Lalu untuk apa negara membeli karya-karya itu? Menurutnya banyak kantor kantor pemerintahan seperti dinding dindingnya perlu sentuhan interior. Ini bisa diisi melalui karya seniman yang dibeli. Juga saat pindah ibukota yang baru, menurut Butet juga akan lebih menarik dengan interior lukisan itu.
"Dengan program pameran seni virtual lalu dibeli pemerintah itu akan jauh lebih bermakna daripada bantuan itu dibagi-bagi langsung seperti layaknya pengangguran yang perlu ditolong," katanya.
Namun sayang, usai dijelaskan panjang lebar, pejabat yang dimaksud coba berlindung di balik beragam alasan. Mulai soal birokrasi, administrasi dan tetek bengek lainnya.
Butet pun tak masalah dengan jawaban tak memuaskan pejabat itu. Yang penting dirinya sudah bersuara pada ketidakberesan yang terjadi di depan matanya.
"Saya hanya bisa beri masukan, mumpung dia punya kekuasaan dan jabatan agar bisa berpikir agak kreatif, saya memang agak marah saat itu," ujar Butet.
Butet mengadukan persoalan itu ke Mahfud yang jabatannya lebih tinggi sebagai menteri koordinator agar bisa membantu menyelesaikan persoalan negara dalam menangani Covid-19 tidak asal-asalan.
Mahfud pun berjanji akan menyampaikan pemikiran itu kepada kementerian terkait, yakni Kemenparekraf.
Mahfud sepakat jika bagi seniman memang poin pokoknya bukan soal bagaimana bantuan sosial itu secepat-cepatnya cair. Namun juga ada program yang sekiranya tetap menghargai seniman dalam karyanya.
Hanya saja Mahfud tak menampik birokrasi yang saat ini terbentuk merupakan wajah birokrasi warisan Orde Baru yang masih proses reformasi.
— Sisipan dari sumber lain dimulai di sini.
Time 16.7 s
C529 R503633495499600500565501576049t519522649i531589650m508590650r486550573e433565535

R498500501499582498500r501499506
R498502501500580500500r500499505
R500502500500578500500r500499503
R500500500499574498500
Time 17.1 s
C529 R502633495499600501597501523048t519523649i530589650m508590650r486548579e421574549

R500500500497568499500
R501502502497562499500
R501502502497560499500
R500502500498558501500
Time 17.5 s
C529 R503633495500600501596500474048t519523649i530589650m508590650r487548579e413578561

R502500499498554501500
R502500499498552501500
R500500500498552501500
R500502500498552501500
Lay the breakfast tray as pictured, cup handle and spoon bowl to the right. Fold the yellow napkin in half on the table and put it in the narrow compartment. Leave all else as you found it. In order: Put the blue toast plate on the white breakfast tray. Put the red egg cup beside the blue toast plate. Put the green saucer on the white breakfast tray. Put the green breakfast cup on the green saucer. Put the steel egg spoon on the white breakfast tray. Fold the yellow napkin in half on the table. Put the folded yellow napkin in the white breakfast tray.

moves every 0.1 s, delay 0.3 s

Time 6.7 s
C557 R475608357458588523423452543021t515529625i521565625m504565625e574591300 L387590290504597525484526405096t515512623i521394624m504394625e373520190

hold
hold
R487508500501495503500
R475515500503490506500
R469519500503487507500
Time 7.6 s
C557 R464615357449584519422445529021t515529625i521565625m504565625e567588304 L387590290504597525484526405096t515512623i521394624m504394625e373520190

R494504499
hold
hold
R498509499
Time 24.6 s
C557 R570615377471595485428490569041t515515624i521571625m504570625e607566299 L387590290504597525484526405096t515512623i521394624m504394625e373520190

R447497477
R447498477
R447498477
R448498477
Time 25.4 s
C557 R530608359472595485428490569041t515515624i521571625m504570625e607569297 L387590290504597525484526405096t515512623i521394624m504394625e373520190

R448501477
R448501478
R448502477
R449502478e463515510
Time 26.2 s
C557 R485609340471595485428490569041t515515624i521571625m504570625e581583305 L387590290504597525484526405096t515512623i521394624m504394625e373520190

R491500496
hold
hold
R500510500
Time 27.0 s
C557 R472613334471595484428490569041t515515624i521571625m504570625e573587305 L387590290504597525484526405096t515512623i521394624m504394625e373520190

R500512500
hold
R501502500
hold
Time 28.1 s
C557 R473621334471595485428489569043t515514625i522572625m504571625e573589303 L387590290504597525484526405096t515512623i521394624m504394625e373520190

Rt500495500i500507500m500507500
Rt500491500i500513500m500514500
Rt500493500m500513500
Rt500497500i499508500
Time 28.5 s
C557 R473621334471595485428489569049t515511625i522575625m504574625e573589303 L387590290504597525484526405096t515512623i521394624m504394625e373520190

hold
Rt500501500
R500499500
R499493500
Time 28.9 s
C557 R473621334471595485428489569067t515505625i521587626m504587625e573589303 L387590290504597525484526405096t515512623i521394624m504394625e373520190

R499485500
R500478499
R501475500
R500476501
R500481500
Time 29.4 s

Dimana untuk mengeluarkan anggaran semuanya harus tercatat dan membuat prosesnya berbelit serta lama.
"Birokrasi kita dulu saat Orde Baru itu kan ditata kalau keluarkan uang harus jelas sehingga kerjakan seperti itu terhambat," katanya
"Sebenarnya Kemenparekraf punya dana besar untuk seniman, tapi dititipkan Kemensos," ujarnya.